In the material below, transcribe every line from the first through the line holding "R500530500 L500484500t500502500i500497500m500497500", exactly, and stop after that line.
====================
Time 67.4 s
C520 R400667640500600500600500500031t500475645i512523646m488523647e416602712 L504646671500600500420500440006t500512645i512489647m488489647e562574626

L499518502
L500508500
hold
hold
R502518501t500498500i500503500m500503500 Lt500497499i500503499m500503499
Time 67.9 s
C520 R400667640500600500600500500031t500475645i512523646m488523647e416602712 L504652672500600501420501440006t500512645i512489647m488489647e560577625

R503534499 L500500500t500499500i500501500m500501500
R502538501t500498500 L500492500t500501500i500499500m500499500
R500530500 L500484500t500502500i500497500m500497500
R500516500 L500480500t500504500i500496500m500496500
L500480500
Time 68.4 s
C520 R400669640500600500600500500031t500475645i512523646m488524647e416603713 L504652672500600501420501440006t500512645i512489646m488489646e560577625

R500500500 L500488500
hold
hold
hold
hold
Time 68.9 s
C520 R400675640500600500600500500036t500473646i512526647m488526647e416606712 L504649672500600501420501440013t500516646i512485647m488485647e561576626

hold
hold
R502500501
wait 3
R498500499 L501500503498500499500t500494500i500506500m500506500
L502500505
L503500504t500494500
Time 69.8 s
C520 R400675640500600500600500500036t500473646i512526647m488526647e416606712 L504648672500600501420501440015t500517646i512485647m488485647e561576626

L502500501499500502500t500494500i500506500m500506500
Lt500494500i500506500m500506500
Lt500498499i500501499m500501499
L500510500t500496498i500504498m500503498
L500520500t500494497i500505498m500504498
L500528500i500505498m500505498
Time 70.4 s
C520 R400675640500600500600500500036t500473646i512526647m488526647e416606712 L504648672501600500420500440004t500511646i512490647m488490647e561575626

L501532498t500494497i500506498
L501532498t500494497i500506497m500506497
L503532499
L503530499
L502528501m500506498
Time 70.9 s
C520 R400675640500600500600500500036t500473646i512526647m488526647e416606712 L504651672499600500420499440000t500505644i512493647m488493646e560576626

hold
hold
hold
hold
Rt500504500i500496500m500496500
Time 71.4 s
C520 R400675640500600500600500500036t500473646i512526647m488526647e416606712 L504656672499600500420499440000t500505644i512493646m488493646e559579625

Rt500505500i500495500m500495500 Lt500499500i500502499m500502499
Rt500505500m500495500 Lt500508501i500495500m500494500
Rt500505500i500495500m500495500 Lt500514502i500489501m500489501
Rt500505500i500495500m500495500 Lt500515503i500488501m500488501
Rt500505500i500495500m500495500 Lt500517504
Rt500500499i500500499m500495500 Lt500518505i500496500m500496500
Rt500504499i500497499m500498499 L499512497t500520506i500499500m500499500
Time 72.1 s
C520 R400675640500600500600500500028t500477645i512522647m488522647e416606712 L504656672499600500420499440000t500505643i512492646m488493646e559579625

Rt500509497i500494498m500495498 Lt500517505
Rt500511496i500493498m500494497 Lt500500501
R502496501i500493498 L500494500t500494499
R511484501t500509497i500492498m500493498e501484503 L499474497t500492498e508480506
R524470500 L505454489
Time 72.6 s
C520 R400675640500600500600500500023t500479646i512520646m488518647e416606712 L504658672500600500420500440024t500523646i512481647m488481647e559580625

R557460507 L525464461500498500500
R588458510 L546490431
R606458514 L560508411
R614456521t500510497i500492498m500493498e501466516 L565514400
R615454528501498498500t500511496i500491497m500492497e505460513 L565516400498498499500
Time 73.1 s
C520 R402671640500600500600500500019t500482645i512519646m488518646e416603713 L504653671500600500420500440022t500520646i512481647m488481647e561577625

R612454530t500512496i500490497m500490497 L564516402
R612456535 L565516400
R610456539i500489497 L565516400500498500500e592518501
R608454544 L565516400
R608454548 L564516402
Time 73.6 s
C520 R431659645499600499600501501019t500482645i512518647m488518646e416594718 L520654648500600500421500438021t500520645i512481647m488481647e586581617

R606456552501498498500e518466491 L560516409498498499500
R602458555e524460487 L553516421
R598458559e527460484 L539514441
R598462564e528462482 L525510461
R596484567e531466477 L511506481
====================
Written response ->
Time 67.4 s
C520 R400667640500600500600500500031t500475645i512523646m488523647e416602712 L504646671500600500420500440006t500512645i512489647m488489647e562574626

L499518502
L500508500
hold
hold
R502518501t500498500i500503500m500503500 Lt500497499i500503499m500503499
Time 67.9 s
C520 R400667640500600500600500500031t500475645i512523646m488523647e416602712 L504652672500600501420501440006t500512645i512489647m488489647e560577625

R503534499 L500500500t500499500i500501500m500501500
R502538501t500498500 L500492500t500501500i500499500m500499500
R500530500 L500484500t500502500i500497500m500497500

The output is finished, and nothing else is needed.